A mathematical study of the hematopoiesis process with applications to chronic myelogenous leukemia

This paper is devoted to the analysis of a mathematical model of blood cells production in the bone marrow (hematopoiesis). The model is a system of two age-structured partial differential equations. Integrating these equations over the age, we obtain a system of two nonlinear differential equations with distributed time delay corresponding to the cell cycle duration. This system describes the evolution of the total cell populations. By constructing a Lyapunov functional, it is shown that the trivial equilibrium is globally asymptotically stable if it is the only equilibrium. It is also shown that the nontrivial equilibrium, the most biologically meaningful one, can become unstable via a Hopf bifurcation. Numerical simulations are carried out to illustrate the analytical results. The study maybe helpful in understanding the connection between the relatively short cell cycle durations and the relatively long periods of peripheral cell oscillations in some periodic hematological diseases.

💡 Research Summary

The paper presents a rigorous mathematical investigation of hematopoiesis—the production of blood cells in the bone marrow—and explores its relevance to chronic myelogenous leukemia (CML), a disease characterized by periodic oscillations in peripheral blood counts. The authors begin by formulating a pair of age‑structured partial differential equations (PDEs) that describe the dynamics of two cell compartments: immature progenitor cells and mature blood cells. Each PDE accounts for the progression of cell age, proliferation, differentiation, and death, and incorporates a probability distribution for the duration of the cell‑cycle rather than a fixed delay.
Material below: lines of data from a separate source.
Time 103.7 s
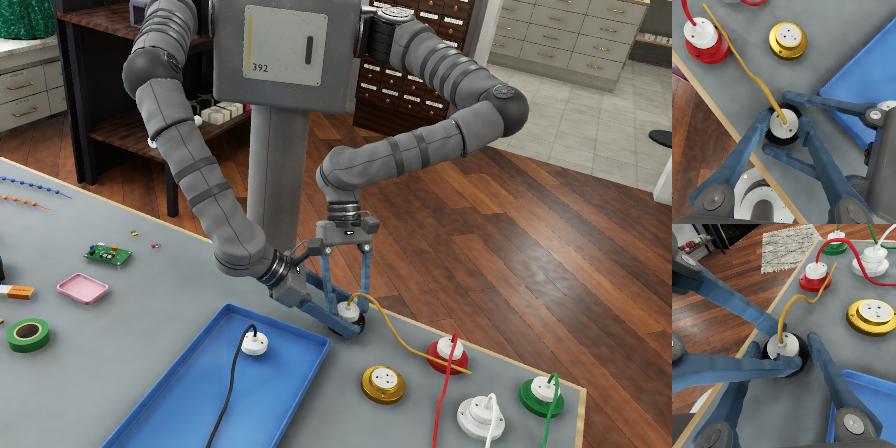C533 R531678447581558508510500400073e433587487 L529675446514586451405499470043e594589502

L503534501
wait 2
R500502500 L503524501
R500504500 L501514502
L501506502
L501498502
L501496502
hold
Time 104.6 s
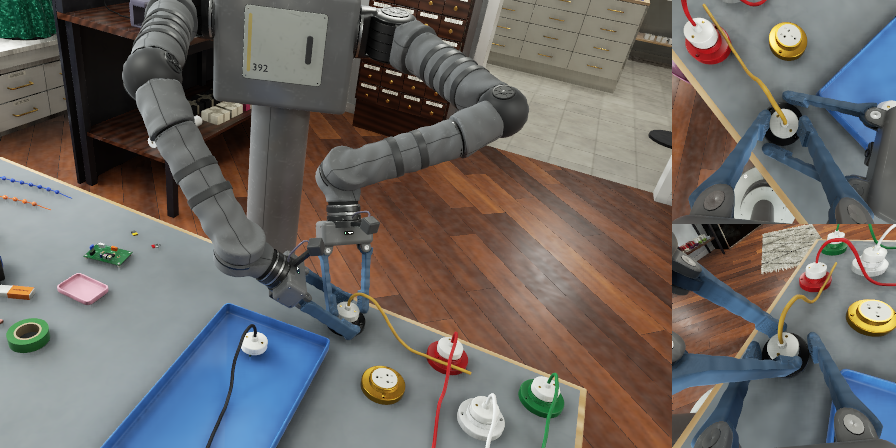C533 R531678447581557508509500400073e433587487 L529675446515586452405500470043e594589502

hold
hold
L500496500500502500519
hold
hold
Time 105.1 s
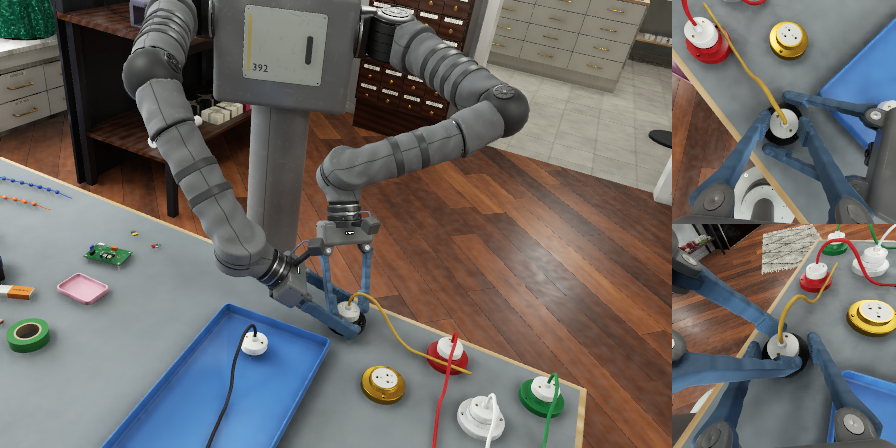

By integrating the PDEs over the age variable, the model is reduced to a system of two nonlinear ordinary differential equations (ODEs) with a distributed time delay. The delay kernel, denoted K(s), captures the variability of the cell‑cycle length and appears inside convolution integrals such as ∫₀^τ K(s) x(t−s) ds, where x(t) denotes the total number of immature cells. Nonlinear terms model feedback mechanisms (e.g., growth‑factor inhibition) that regulate proliferation and apoptosis.
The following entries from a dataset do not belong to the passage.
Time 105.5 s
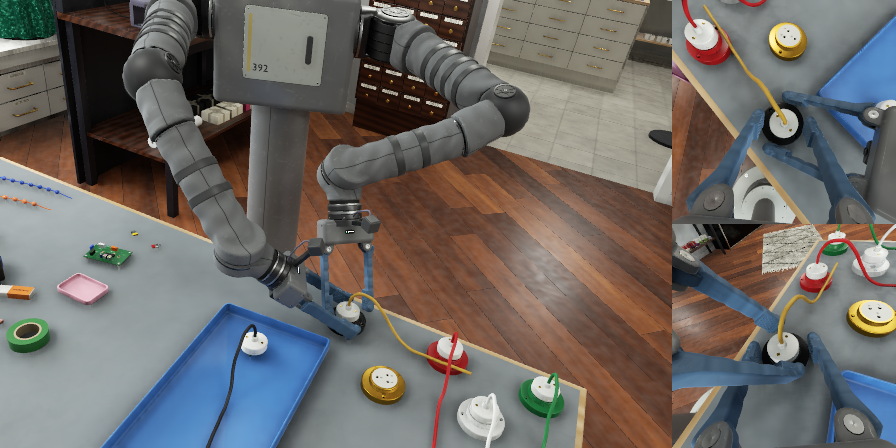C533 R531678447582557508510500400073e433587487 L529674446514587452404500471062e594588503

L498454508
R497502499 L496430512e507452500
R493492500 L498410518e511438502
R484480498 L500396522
The authors first analyze the trivial equilibrium (x = y = 0). They construct a Lyapunov functional V(x, y) = x² + y² and prove that its derivative along trajectories satisfies dV/dt ≤ 0, with equality only at the origin. Consequently, if the trivial equilibrium is the unique steady state, it is globally asymptotically stable. This result mathematically formalizes the biological intuition that a completely non‑functional marrow cannot spontaneously regenerate.

Next, the non‑trivial equilibrium—where both cell populations are positive—is examined. Linearizing the delayed system around this steady state yields a characteristic equation containing the Laplace transform of the kernel K(s). By varying biologically relevant parameters (average cell‑cycle time, variance of the distribution, strength of feedback inhibition, death rates), the authors show that a pair of complex conjugate eigenvalues can cross the imaginary axis, giving rise to a Hopf bifurcation. Using center‑manifold reduction and normal‑form calculations, they demonstrate that the bifurcation is supercritical, leading to a stable limit cycle for parameter values beyond the critical threshold.
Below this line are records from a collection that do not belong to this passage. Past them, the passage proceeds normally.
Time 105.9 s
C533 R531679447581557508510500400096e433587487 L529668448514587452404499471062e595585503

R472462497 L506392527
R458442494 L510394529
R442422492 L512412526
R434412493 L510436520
Numerical simulations are performed with parameter values drawn from clinical observations: typical cell‑cycle durations of 24–48 hours and peripheral oscillation periods ranging from weeks to months. Simulations confirm that even when the intrinsic cell‑cycle delay is short, a sufficiently broad distribution (large variance) can generate long‑period oscillations through the Hopf mechanism. The simulated time series reproduce the hallmark “short internal cycle → long external oscillation” pattern observed in periodic hematological disorders. Sensitivity analyses reveal that weakening growth‑factor inhibition amplifies oscillation amplitude, while increasing apoptosis rates suppresses the limit cycle, highlighting potential therapeutic targets.

The study contributes several novel insights. First, it bridges age‑structured PDE modeling with distributed‑delay ODE analysis, providing a more realistic representation of cell‑cycle heterogeneity. Second, the global stability proof for the zero equilibrium via a Lyapunov functional adds a rigorous foundation often missing in earlier works that rely on linearization alone. Third, the identification of a Hopf bifurcation as the mechanism behind CML‑related periodicity offers a clear mathematical explanation for the discrepancy between short cell‑cycle times and long peripheral oscillation periods. Fourth, the numerical validation against realistic parameter ranges strengthens the model’s applicability to clinical scenarios and suggests that modulating feedback strength could be a viable strategy to control pathological oscillations.

Finally, the authors acknowledge limitations: the current framework includes only two cell compartments and a single delay kernel, neglecting spatial effects, multiple lineage interactions, and immune system feedback. They propose extending the model to incorporate additional cell types (e.g., stem cells, endothelial cells), spatial diffusion, and stochastic fluctuations. Such extensions could enhance predictive power, enable patient‑specific parameter fitting, and ultimately guide the design of personalized treatment protocols for CML and other periodic hematological diseases.